Rendering performance at photorealistic quality shifts the feasibility boundary for real-time applications. Previous approaches to photorealistic rendering either required offline pre-computation (baked lighting, pre-rendered frames) or expensive real-time ray tracing with significant GPU requirements. Gaussian splatting achieves comparable visual quality with rendering costs closer to traditional rasterization, enabling photorealistic experiences on consumer devices including mobile phones and standalone VR headsets.

The explicit, discrete representation structure provides advantages for distribution and streaming. Unlike neural representations, where the scene encodes holistically in network weights, Gaussian splats consist of independent elements that can be transmitted separately, cached individually, and refined progressively. This modularity enables streaming architectures that deliver content with immediate interactivity that continuously improves. Here, users see reasonable quality within seconds, while additional Gaussians arrive to enhance fidelity.

File size efficiency relative to quality represents another practical advantage. High-quality Gaussian splat representations often compress to tens of megabytes for complete scenes that would require hundreds of megabytes or gigabytes as high-resolution meshes with detailed textures. This compression efficiency, combined with progressive refinement support, makes Gaussian splatting particularly suitable for web delivery where file size directly impacts user experience.

Industry adoption signals the technique's maturation from research to production use. Adobe integrated Gaussian splat support into Photoshop for 3D object generation. SideFX added native Gaussian splat handling to Houdini for VFX workflows. Snap's PlayCanvas engine supports Gaussian splat rendering for web-based experiences. This tooling ecosystem indicates Gaussian splatting is becoming a production-ready format alongside traditional meshes and textures, not just an experimental research technique.

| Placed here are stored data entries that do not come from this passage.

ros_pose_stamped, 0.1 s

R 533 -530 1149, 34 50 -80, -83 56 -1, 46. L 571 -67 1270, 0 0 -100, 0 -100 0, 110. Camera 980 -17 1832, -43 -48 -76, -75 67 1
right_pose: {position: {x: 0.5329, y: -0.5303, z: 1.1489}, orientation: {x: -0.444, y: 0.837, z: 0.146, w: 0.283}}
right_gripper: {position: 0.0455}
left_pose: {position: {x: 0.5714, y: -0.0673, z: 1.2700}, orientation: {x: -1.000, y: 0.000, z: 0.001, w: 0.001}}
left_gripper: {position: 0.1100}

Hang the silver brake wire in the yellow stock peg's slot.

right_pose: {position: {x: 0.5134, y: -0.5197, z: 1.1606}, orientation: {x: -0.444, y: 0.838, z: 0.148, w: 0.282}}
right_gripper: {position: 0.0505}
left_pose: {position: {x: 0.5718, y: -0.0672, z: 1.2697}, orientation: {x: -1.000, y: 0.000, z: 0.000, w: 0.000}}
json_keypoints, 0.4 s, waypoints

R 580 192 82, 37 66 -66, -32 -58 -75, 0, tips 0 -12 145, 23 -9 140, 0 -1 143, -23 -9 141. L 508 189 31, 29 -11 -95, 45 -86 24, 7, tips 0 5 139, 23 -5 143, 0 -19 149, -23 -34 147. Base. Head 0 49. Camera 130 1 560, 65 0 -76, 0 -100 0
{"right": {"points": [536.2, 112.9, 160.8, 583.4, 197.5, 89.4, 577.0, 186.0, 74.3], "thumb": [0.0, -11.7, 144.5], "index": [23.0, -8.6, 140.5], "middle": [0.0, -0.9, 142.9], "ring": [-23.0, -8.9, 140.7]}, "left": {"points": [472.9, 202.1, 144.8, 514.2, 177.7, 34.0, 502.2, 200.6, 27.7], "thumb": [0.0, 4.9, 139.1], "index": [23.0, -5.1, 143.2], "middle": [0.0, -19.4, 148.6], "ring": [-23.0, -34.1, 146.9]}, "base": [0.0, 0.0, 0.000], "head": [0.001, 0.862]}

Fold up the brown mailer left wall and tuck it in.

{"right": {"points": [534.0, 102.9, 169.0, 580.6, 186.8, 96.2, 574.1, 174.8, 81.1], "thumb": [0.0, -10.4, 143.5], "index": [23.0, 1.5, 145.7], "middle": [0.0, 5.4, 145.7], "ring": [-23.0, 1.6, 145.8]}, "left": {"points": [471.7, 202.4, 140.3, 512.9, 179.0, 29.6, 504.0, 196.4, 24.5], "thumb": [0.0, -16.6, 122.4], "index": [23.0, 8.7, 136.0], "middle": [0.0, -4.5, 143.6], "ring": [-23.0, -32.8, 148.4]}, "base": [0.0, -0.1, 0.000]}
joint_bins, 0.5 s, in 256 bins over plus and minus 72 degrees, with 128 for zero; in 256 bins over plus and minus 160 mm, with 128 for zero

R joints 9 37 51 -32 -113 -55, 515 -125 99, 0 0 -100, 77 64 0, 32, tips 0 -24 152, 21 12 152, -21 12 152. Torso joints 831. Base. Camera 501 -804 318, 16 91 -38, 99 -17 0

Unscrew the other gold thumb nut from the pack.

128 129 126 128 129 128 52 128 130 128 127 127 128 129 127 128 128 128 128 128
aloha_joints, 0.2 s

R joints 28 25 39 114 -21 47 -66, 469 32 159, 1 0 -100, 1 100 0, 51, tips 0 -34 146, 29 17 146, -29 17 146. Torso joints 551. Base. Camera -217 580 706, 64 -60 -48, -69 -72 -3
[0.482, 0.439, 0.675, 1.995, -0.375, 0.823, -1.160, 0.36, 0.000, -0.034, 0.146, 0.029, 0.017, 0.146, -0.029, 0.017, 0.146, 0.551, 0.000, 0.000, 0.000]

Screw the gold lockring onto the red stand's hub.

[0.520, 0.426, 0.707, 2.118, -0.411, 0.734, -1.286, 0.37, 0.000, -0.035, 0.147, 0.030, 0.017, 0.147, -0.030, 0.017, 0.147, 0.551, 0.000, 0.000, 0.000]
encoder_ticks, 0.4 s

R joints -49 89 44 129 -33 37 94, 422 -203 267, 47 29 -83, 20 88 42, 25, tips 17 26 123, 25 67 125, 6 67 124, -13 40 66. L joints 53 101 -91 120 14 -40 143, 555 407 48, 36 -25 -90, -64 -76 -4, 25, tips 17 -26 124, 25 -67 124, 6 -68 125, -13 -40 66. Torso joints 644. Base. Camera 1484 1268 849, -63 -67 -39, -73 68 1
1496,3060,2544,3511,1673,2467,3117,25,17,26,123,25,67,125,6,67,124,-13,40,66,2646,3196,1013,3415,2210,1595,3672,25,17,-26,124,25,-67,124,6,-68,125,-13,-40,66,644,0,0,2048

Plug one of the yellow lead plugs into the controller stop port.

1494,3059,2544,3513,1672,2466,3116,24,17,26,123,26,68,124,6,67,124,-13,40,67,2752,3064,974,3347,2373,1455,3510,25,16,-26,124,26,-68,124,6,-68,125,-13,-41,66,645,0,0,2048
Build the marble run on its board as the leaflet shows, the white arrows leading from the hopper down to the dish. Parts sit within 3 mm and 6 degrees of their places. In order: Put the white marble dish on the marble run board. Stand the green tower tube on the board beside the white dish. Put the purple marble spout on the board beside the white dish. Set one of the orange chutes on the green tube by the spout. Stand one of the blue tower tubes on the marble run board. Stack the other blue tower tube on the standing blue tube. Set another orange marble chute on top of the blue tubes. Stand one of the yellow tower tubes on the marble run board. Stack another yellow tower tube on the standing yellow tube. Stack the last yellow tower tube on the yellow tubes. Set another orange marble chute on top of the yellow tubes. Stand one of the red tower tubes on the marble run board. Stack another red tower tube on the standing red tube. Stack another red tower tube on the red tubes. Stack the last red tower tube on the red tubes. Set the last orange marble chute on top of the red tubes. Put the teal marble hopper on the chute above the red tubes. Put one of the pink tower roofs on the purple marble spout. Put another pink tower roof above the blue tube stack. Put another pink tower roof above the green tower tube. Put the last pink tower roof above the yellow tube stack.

Gaussian splatting vs. polygon meshes vs. neural radiance fields

These three approaches to representing 3D scenes reflect different tradeoffs between control, realism, performance, and workflow requirements. Polygon meshes define surfaces through vertices connected into triangular faces, with appearance controlled through texture maps and material properties. Meshes provide precise geometric control and efficient rendering on modern GPUs, making them ideal for hand-modeled content where artists need explicit control over every surface. Game engines, CAD systems, and animation pipelines are built around mesh representations.

However, meshes struggle with photorealistic reproduction of complex real-world appearance. Capturing fine geometric detail, subtle material variations, complex lighting interactions, and view-dependent effects in mesh format requires high polygon counts, multiple high-resolution texture maps, and sophisticated shaders. The manual optimization required to balance quality with performance makes mesh-based workflows time-consuming for photorealistic captured content.

Neural radiance fields (NeRF) represent the opposite extreme, where scenes are encoded entirely within neural network weights that learn to predict color and density at any point in space. NeRF achieves remarkable photorealistic quality from photographs, capturing subtle lighting effects and view-dependent appearance that meshes struggle with. But rendering requires evaluating neural networks thousands of times per pixel, making real-time performance impractical despite recent acceleration techniques. NeRF representations are also opaque, meaning you can't easily edit, segment, or manipulate specific scene elements because everything encodes holistically in network weights.

Gaussian splatting occupies a middle ground that captures many advantages of each approach while avoiding their primary limitations. Like NeRF, Gaussian splatting reconstructs scenes automatically from photographs without manual modeling. Like meshes, Gaussian splats render efficiently on standard GPU hardware at real-time frame rates. The explicit representation enables editing, segmentation, and progressive refinement that neural approaches make difficult.

The practical distinction manifests in workflow and deployment choices. Meshes are currently optimal for the creation of content where artists need precise control—animated characters, architectural designs, product models built from CAD specifications. Neural approaches serve applications prioritizing ultimate realism where rendering performance isn't critical, such as offline rendering, computational photography, research into scene understanding.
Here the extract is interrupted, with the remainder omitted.